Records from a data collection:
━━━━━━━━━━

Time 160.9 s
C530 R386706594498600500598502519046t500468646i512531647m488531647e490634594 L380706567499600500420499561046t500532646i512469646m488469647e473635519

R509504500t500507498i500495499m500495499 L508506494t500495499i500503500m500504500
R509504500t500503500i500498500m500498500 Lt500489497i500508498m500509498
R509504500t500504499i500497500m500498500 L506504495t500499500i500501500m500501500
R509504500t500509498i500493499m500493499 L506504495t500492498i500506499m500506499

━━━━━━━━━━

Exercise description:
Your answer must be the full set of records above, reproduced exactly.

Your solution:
Time 160.9 s
C530 R386706594498600500598502519046t500468646i512531647m488531647e490634594 L380706567499600500420499561046t500532646i512469646m488469647e473635519

R509504500t500507498i500495499m500495499 L508506494t500495499i500503500m500504500
R509504500t500503500i500498500m500498500 Lt500489497i500508498m500509498
R509504500t500504499i500497500m500498500 L506504495t500499500i500501500m500501500
R509504500t500509498i500493499m500493499 L506504495t500492498i500506499m500506499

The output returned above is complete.